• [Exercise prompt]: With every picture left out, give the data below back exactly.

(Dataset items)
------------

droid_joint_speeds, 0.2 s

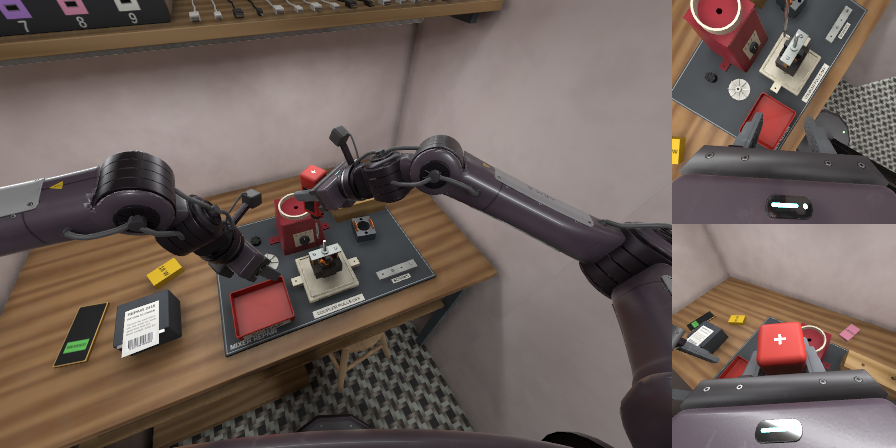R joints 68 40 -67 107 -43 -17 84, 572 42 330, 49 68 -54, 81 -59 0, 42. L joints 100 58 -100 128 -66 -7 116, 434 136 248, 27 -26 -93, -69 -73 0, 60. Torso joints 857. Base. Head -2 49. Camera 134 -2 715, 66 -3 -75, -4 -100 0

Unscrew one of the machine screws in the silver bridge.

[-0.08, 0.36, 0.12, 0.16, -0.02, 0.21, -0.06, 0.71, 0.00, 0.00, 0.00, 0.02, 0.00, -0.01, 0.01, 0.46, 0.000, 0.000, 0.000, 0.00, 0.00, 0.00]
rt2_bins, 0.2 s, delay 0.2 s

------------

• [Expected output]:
droid_joint_speeds, 0.2 s

R joints 68 40 -67 107 -43 -17 84, 572 42 330, 49 68 -54, 81 -59 0, 42. L joints 100 58 -100 128 -66 -7 116, 434 136 248, 27 -26 -93, -69 -73 0, 60. Torso joints 857. Base. Head -2 49. Camera 134 -2 715, 66 -3 -75, -4 -100 0

Unscrew one of the machine screws in the silver bridge.

[-0.08, 0.36, 0.12, 0.16, -0.02, 0.21, -0.06, 0.71, 0.00, 0.00, 0.00, 0.02, 0.00, -0.01, 0.01, 0.46, 0.000, 0.000, 0.000, 0.00, 0.00, 0.00]
rt2_bins, 0.2 s, delay 0.2 s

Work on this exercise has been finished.